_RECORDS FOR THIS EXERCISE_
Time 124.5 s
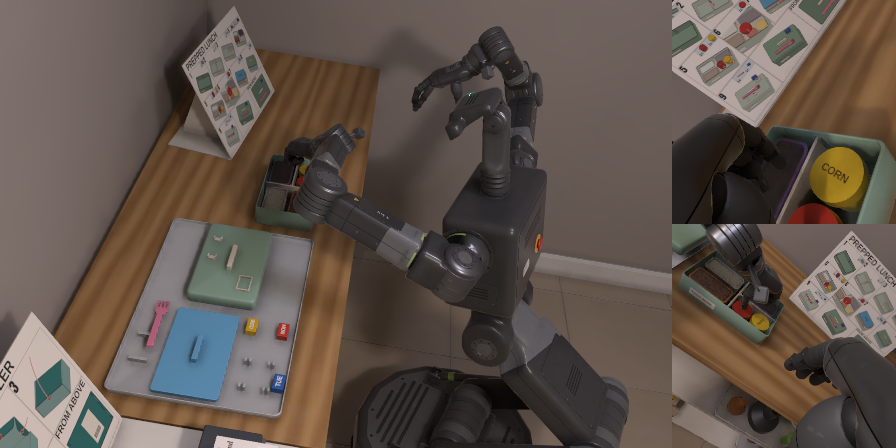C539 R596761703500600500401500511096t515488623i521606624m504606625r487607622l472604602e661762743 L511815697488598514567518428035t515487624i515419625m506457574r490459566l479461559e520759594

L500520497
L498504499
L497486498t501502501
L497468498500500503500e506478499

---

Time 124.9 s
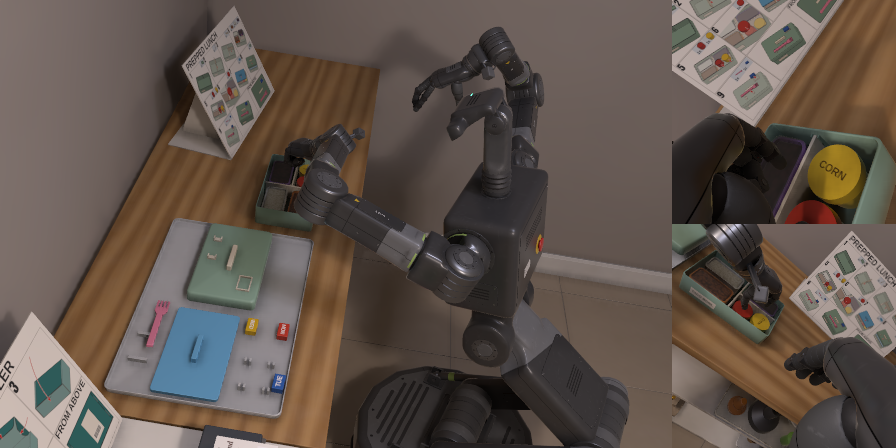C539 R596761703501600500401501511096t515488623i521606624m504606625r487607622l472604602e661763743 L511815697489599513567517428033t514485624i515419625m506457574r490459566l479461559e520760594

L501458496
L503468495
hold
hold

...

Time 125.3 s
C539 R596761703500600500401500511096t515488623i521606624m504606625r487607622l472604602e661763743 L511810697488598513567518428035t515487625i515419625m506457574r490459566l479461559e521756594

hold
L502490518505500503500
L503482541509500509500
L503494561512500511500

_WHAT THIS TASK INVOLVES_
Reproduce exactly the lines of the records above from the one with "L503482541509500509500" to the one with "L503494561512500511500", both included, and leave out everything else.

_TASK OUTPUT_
L503482541509500509500
L503494561512500511500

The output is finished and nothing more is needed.